Maquiladora

A will maquiladora , or its abbreviation made up , is the Latin-American equivalent of the zones of treatment for export (export processing zone, EPZ, in English). This term indicates a factory which is given an exemption of the customs duties to be able to produce with lower costs of the goods assembled, transforms, repaired or worked out starting from imported components; the major part of these goods is then exported (except in the case of the will maquiladoras por capacidad ociosa , directed towards the national production).

History

The will maquiladoras were born in 1965 with the Mexico, in the border zones with the the United States of America. Installation by the Mexican government of Gustavo Díaz Ordaz via a programme of industrialization of the border, one finds some nowadays also with the Guatemala, with the El Salvador, the Honduras and the Panamá. They manufacture inter alia clothing, electronics, automobile parts… The creation of the will maquiladoras must partly at the end of the program bracero of the United States, which authorized the Mexicans to make seasonal agricultural work.

This economic strategy took seat with an aim of countering the employment crisis which remained with the Mexico following the failure of an agreement established for Mexican migrant worker, but also rural migration who had done nothing but increase the population of the cities such as Mexico City and Cancun, therefore an increase in the Bidonville S.

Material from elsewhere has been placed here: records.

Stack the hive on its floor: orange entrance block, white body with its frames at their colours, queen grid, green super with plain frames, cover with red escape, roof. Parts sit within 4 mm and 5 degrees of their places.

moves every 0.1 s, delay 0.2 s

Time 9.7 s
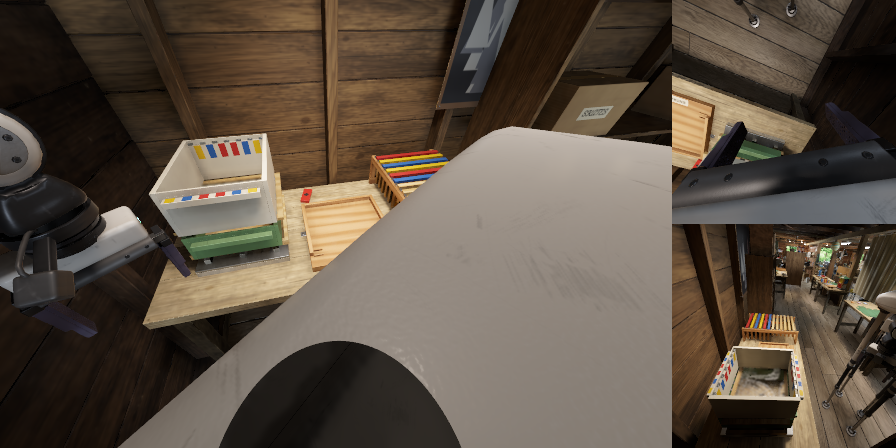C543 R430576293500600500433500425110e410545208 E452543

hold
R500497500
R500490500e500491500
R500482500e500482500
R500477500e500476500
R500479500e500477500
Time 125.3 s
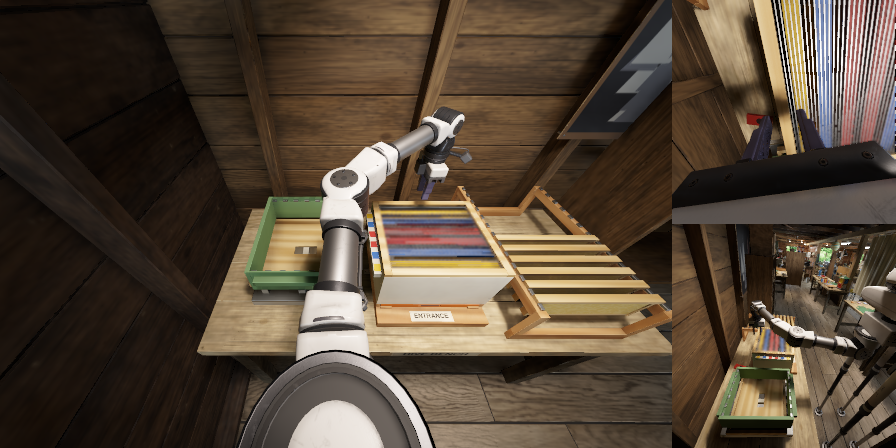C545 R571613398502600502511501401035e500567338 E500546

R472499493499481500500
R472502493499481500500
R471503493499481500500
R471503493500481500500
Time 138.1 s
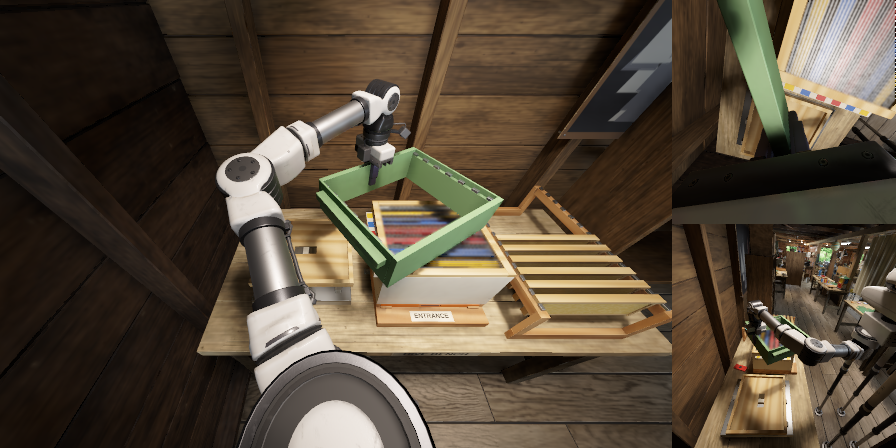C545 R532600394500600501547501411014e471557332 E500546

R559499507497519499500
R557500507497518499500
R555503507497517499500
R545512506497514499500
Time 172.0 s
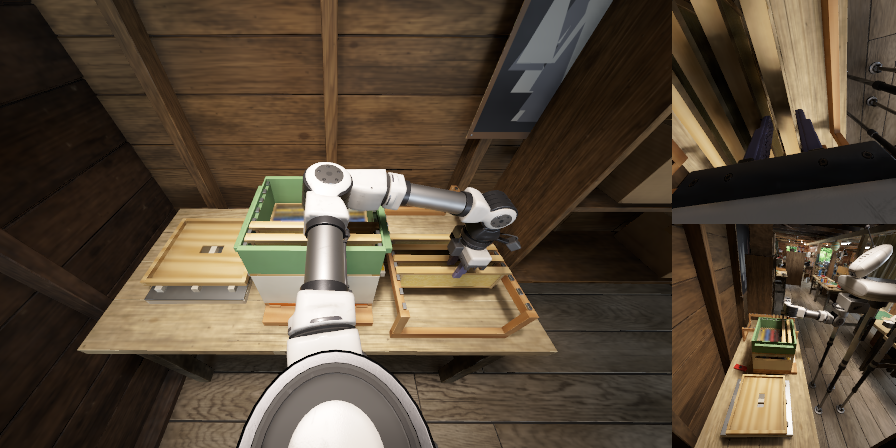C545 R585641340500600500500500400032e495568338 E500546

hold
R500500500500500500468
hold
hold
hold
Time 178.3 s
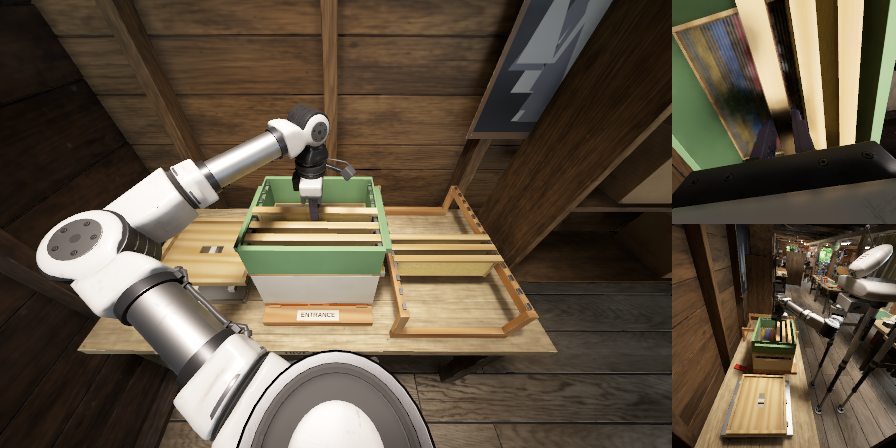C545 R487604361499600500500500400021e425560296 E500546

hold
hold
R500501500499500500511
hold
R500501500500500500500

By this new idea, Díaz wanted to increase the overseas investment in the economy by exporting the most possible products. this measurement was to improve employment as well as the standard of living of the Mexicans. The government thus establishes these free zones, but fixed a condition which made so that Mexican GNP increased, from where an economic growth and by this fact even the standard of living.

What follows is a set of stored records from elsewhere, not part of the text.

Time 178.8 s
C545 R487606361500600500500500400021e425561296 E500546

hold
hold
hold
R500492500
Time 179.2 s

However the results of this operation could crystallize only twenty years later with the entry of Mexico in GATT, now named OMC, since before the country suffered from a severe protectionism. One can also say that the coming into effect of the Alena also brought to the Mexican economy, since it supported a free trade between the countries of North America.

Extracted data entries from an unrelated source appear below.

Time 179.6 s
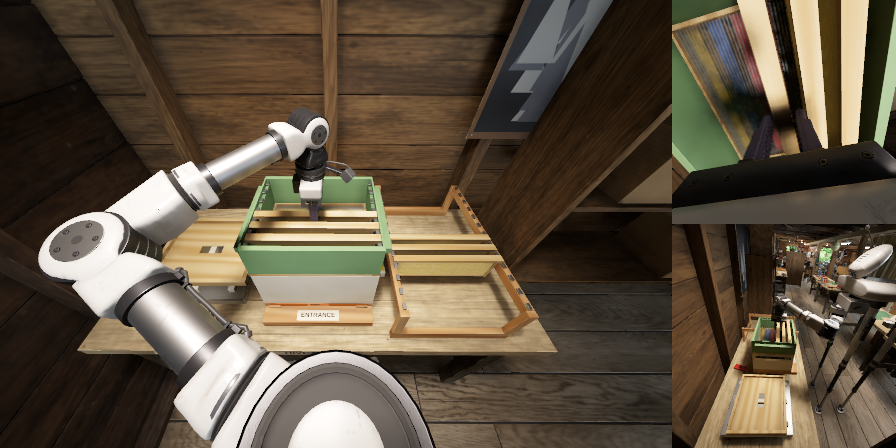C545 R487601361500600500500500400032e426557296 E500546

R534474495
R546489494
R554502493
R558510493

According to the Mexican decree Made up of December 22nd, 1989, these factories can be entirely property of foreign companies. The multinationals had “the exemption from tariff duty on the inputs and the extrants, provided that finished products are re-exported. ”

They attract investors for their labor cheap (it quasi totality of the employees are underpaid women), little of regulation of work (the employees lose their employment if they fall pregnant), the not very demanding environmental standards and of course weak taxation from which they profit.

In 2000, nearly four thousand of these factories functioned within this framework, employing more than one million three hundred and thousand people and representing the third of the imports. The coming into effect of ALENA and the deceleration of the activity since 2001 would have made decrease these figures of 30%.

According to Juan Antonio Mateos, ambassador of Mexico in Morocco, in spite of the hope of Mexico, will maquiladoras them were not sufficient to solve the social problem which persisted in the country, since to date fifty four - million Mexicans always survives in poverty although the extent of the Mexican GDP is four times higher than a country such as Morocco.